Interestingly, the efficacy of postbiotics in treating AD is influenced by both the bacterial strain and the preparation method. Tyndallization involves repeated cycles of heating and cooling, to prepare L. rhamnosus.30 Heat-killed Lactobacilli also offer protection from pathogens through bacteriocins that exhibit both antimicrobial and immunomodulatory effects.26,31 In individuals with AD, who are particularly susceptible to pathogenic bacteria, this defense mechanism is crucial for preventing overgrowth of microbes, like Staphylococcus aureus.24 However, it is important to recognize the limited number of studies on postbiotics. Emerging research demonstrates that heat-killed Lactobacillus strains modulate immune responses, regulating immune T cells and reducing IgE production in mice with AD.32

In addition to producing various neurotransmitters, such as GABA, serotonin, and dopamine, Lactobacilli secrete specific proteins, including protein p40, p75, and aggregation-promoting factor, aiding in the intestinal epithelial barrier integrity and promoting pathogen exclusion.25 This highlights the influence on the NICE system by targeting stress and the HPA axis. Since individuals with AD exhibit a dysfunctional HPA axis and altered NICE involvement, postbiotics show potential to alleviate AD symptoms. Bifidobacterium strains exhibit promising postbiotic potential in similar ways as Lactobacillus, by generating SCFAs, exerting antimicrobial effects, and regulating immune responses.2 (See Table 1)
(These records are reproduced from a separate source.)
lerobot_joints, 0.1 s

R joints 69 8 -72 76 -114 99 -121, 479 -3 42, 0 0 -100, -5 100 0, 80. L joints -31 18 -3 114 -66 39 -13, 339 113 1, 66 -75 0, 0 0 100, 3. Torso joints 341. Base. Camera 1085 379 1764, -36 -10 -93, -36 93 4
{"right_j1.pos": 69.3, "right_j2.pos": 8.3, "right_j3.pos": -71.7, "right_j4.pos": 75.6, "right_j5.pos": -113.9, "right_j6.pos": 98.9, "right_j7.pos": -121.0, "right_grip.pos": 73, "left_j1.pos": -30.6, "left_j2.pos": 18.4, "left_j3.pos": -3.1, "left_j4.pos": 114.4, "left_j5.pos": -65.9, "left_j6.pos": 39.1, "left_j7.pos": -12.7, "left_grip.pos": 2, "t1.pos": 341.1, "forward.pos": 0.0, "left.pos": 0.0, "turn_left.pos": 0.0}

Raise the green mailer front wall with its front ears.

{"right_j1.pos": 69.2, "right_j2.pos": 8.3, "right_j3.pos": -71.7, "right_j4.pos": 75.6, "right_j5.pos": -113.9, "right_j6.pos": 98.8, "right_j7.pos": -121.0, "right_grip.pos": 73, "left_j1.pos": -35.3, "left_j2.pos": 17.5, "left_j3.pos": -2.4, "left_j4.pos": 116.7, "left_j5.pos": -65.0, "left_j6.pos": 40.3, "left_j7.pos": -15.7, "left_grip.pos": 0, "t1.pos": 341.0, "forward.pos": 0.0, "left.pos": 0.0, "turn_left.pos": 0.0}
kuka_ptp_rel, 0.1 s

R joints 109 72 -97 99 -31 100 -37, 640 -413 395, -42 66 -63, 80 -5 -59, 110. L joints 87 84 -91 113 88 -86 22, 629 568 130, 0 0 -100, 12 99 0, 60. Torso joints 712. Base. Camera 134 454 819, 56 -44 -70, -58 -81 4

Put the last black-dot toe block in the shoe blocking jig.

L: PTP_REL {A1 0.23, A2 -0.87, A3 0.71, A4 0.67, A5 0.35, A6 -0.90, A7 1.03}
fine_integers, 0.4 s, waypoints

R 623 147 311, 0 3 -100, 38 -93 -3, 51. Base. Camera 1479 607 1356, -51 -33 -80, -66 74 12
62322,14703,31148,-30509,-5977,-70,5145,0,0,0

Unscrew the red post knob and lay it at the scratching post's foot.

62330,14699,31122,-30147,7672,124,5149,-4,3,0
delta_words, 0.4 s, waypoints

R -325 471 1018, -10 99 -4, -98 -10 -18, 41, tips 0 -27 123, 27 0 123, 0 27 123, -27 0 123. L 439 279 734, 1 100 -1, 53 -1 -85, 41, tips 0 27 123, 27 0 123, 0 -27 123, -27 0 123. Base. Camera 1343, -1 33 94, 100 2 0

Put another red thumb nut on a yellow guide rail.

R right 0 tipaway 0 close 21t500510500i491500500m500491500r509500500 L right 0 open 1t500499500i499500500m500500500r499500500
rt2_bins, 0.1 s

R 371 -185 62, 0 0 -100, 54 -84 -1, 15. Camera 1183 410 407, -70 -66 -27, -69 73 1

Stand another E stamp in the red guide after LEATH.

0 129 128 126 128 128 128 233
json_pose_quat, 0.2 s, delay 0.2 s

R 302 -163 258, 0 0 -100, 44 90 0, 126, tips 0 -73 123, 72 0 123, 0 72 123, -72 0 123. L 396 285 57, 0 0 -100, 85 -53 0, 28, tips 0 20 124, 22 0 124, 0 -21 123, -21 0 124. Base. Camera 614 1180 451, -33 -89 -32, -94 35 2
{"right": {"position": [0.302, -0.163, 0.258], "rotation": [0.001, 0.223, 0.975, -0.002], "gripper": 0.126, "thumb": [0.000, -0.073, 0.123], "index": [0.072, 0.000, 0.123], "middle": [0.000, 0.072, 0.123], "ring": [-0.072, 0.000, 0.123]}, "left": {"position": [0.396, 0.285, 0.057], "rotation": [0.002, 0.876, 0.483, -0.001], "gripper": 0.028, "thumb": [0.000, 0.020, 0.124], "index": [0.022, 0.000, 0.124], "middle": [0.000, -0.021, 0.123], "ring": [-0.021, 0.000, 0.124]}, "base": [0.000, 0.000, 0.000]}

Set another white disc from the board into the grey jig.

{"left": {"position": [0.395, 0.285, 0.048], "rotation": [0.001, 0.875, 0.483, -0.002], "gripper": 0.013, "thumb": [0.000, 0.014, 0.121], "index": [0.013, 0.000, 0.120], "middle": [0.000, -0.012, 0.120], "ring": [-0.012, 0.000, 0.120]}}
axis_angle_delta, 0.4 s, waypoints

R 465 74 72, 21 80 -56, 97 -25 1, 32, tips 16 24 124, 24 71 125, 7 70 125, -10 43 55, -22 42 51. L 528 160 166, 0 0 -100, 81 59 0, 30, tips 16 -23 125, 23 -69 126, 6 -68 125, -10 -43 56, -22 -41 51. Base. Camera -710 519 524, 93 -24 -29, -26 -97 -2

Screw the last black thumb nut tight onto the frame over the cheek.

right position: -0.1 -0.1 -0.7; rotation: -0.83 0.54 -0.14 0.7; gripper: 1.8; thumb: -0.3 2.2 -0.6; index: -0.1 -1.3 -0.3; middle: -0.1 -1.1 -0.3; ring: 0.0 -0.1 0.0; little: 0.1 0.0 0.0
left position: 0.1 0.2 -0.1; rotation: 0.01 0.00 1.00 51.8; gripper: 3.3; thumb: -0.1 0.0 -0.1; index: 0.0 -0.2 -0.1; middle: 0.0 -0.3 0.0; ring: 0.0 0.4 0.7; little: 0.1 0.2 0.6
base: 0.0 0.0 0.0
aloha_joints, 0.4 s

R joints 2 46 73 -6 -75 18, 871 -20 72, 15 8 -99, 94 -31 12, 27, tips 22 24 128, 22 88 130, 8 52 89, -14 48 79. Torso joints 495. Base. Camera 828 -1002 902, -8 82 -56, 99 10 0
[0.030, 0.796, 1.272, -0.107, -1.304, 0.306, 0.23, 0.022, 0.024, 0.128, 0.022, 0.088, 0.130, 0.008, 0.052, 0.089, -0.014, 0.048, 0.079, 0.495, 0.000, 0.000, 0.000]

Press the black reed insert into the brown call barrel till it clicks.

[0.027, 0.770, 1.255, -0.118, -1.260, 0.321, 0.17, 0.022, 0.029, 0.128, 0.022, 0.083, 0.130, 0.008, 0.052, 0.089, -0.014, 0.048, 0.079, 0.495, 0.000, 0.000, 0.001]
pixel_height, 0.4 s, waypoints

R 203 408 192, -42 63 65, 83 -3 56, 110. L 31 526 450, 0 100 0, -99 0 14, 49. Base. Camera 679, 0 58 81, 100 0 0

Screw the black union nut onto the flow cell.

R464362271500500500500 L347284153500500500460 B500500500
Table 1.Postbiotic metabolites and their potential effects
Postbiotic metabolite Effects
Short-chain fatty acids (SCFAs) Strengthen epithelial barrier, anti-inflammatory, energy source
Lactic acid Immunomodulation, nutrient absorption
Exopolysaccharides Immunomodulation, reinforce gut barrier function, enhance environment for improved efficacy of other probiotic strains
Lipoteichoic acid (LTA) Immunomodulation by stimulating mast cells response and other antimicrobial effects, anti-inflammatory
Bacteriocins Antimicrobial, bactericidal effect
Enzymes (peroxidases, etc) Antioxidant by combating reactive oxygen species, anti-inflammatory
Other proteins (p40, p75, etc) Enhance epithelial barrier, promote pathogen exclusion
GABA Mood regulation, itch restriction
Dopamine Mood regulation, inhibit hair growth
Acetylcholine Reinforce barrier function

By enhancing barrier function, down-regulating inflammatory markers, and protecting against pathogens, postbiotics offer a potential therapeutic approach to AD.

Conclusion

In contrast with live probiotics, postbiotics offer the promise of a safer approach for treating AD. These non-living microorganisms and their metabolites exert therapeutic actions through immunomodulation, strengthening of epithelial barriers, and protecting against pathogens. Specific strains, such as Lactobacillus and Bifidobacterium, and their components showcase the potential to influence the gut-skin axis as well as the NICE network.